Europe wants to accelerate in renewable energies

by time news

“RED”, the new “Renewable Energy Directive”, made the Brussels negotiators see red. If an agreement on this text, which more or less aims to double by 2030 the quantity of renewable energies in the overall energy consumption of the European Union (EU), was reached on Thursday, March 30 in the morning, in this last straight line, fifteen hours of thorny talks will have been necessary for a common ground to be cleared.

According to the terms of the agreement reached between the Parliament, the Council and the Commission, the EU must reach, by 2030, the bar of 42.5% of renewable energies in its final energy consumption. The Commission and the European Parliament demanded a rate of 45%, while the Council pleaded for 40%. So it was decided to cut the pear in half.

The expected acceleration is in any case very clear. The target set in 2018 was to achieve 32% green energy by the end of the decade. The European average is currently around 22%. France is around 19%, against 13% in 2012. «We have been on the same trajectory as Germany for fifteen years,” we argue at the Ministry of Energy Transition.

“Ambitious” goal

But how to achieve that 42.5% target – which EU Energy Commissioner Kadri Simson has called a” ambitious “. It is on this that the negotiators have long opposed. There has been a lot of debate on the development of biomass, defended in particular by the Scandinavian countries, but denounced by certain NGOs who fear that this is the door open to more deforestation.

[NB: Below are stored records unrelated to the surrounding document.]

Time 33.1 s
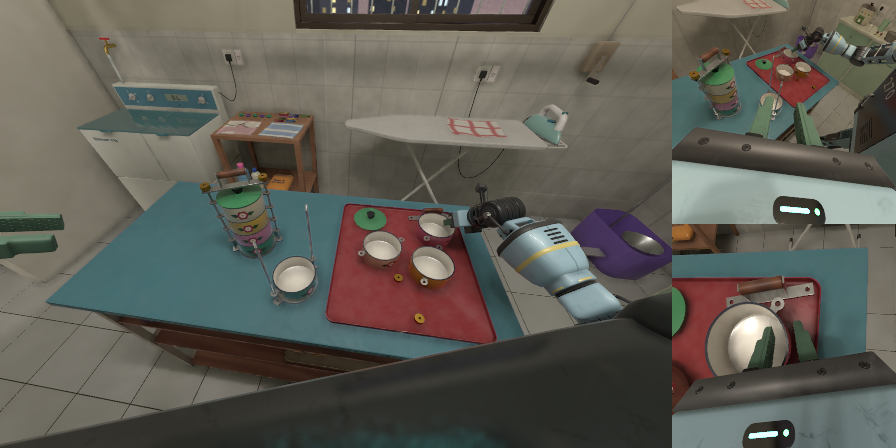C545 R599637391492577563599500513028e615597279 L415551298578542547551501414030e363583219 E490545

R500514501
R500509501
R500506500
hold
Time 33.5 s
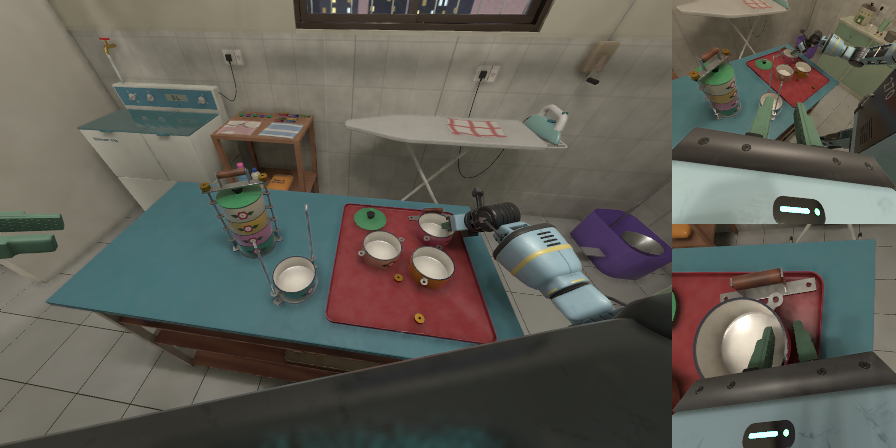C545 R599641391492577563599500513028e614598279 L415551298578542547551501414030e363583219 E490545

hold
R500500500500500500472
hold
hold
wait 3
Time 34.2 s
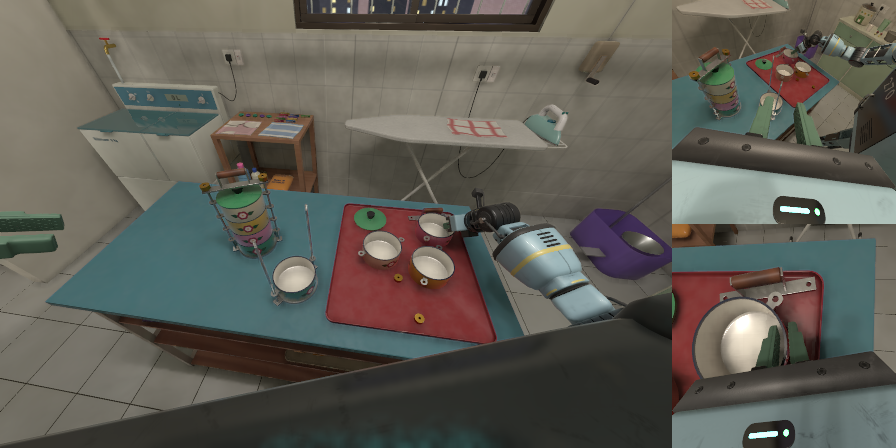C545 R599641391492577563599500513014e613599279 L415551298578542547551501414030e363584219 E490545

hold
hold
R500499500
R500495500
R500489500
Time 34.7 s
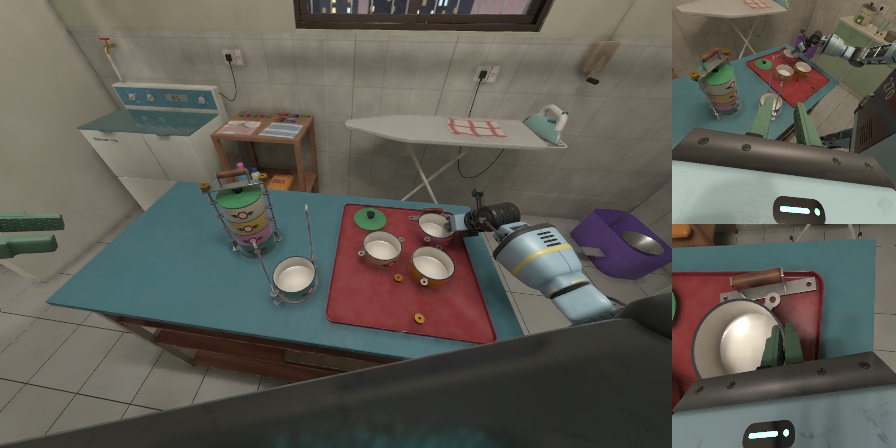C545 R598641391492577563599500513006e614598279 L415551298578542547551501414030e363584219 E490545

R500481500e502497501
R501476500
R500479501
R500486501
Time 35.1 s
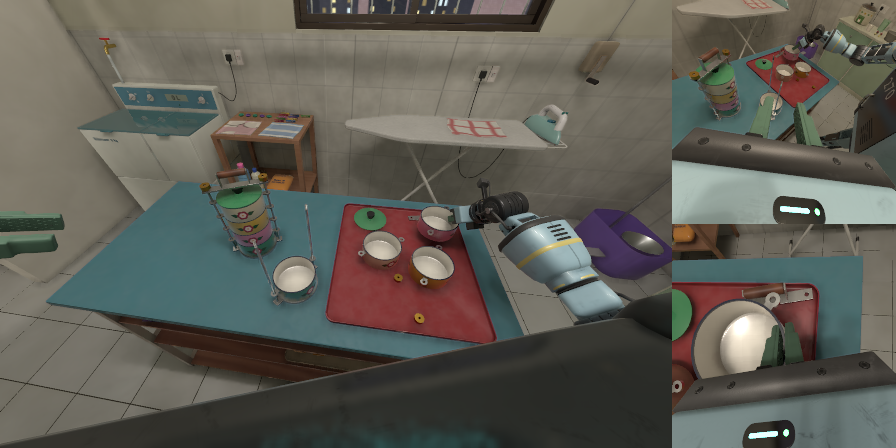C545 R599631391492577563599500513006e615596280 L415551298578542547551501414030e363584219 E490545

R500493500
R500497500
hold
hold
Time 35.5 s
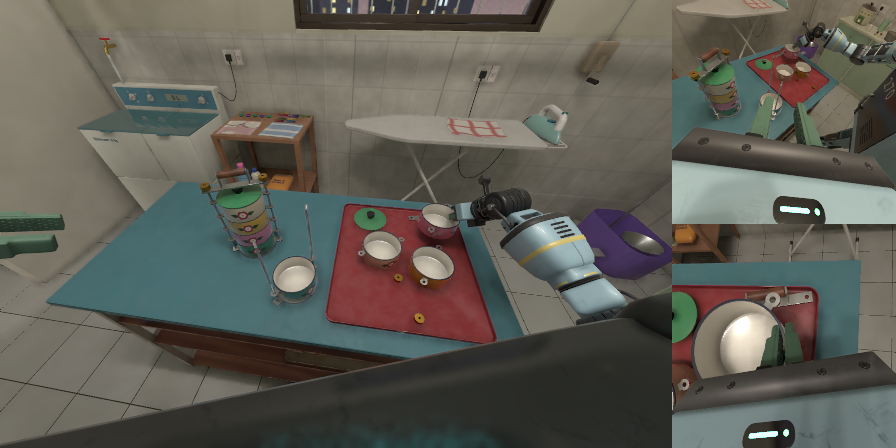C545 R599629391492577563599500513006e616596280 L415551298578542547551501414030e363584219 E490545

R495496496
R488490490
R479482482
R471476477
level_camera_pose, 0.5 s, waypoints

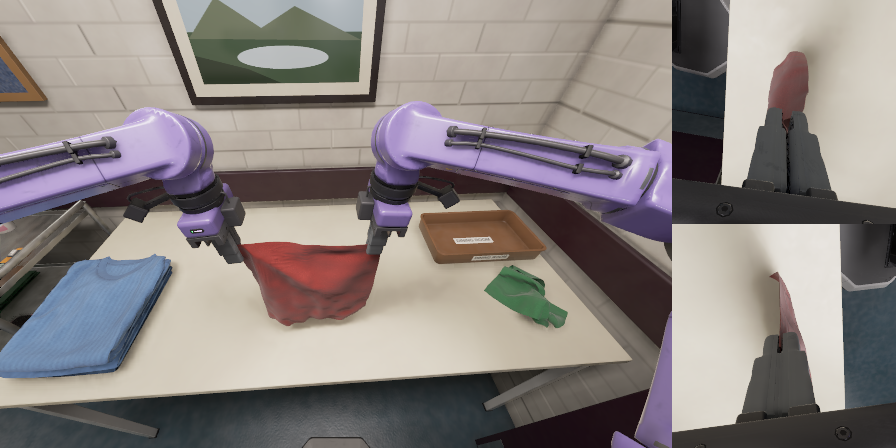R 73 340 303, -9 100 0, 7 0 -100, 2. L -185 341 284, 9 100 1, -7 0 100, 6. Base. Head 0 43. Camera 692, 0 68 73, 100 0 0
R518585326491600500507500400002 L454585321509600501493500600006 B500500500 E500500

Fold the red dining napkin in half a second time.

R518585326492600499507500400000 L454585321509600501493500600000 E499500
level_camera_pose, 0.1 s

But the most sensitive point concerned the fate to be reserved for nuclear power in the green transition. For a few weeks, the Twenty-Seven have been clashing on the subject. Several countries, Germany in the lead, refused to include nuclear energy in a text on renewables, on the pretext that this would slow down the deployment of green energies. France, supported by a dozen States, recalled for its part that nuclear power emits less CO2 than solar and wind power and that it would be difficult to do without it to achieve carbon neutrality in 2050.

Convoluted compromise

Finally, a rather convoluted compromise, but of which we do not yet know the details, was found with a “specific status” granted to nuclear power, qualified as “ni vert ni fossil”. The provisional agreement, which has yet to be formally validated, also refers to “low carbon hydrogen”, which is produced from electricity of nuclear origin.

“We are a long way from American pragmatism and simplicity, but it gives manufacturers a framework,” underlines Philippe Boucly, the president of France Hydrogène, while regretting however “this infernal chain established by Brussels which necessarily associates decarbonization and renewables”.

With the proposed text, countries that have a lot of nuclear power in their energy mix will be able to use part of it to make hydrogen. On the French side, it was a sticking point in the negotiations. “Clearly, France will not be obliged to build additional renewable capacities to produce hydrogen specifically, but will be able to use its reactors”, underlines a source in Brussels.

France remains cautious

The French government is also displaying its satisfaction with this text, while being very cautious. “The elements of the compromise are on the table”, emphasizes Agnès Pannier-Runacher, the Minister for Energy Transition, emphasizing the recognition of the role of nuclear power in achieving decarbonization objectives as well as low-carbon hydrogen.

“The pro-nuclear countries have made progress, their task has been made more difficult by the opposition of the European Parliament, but they have not failed”, explains for his part the German MEP Markus Pieper (European People’s Party), who took part in the negotiations.

After having increased the pressure in recent days, Paris therefore prefers to be discreet. «Above all, do not give the feeling of having won on nuclear power, because the road is still long”, deciphers a specialist in the sector in Brussels. Several issues are still on the table, in particular the reform of the electricity market and state aid for the construction of new reactors.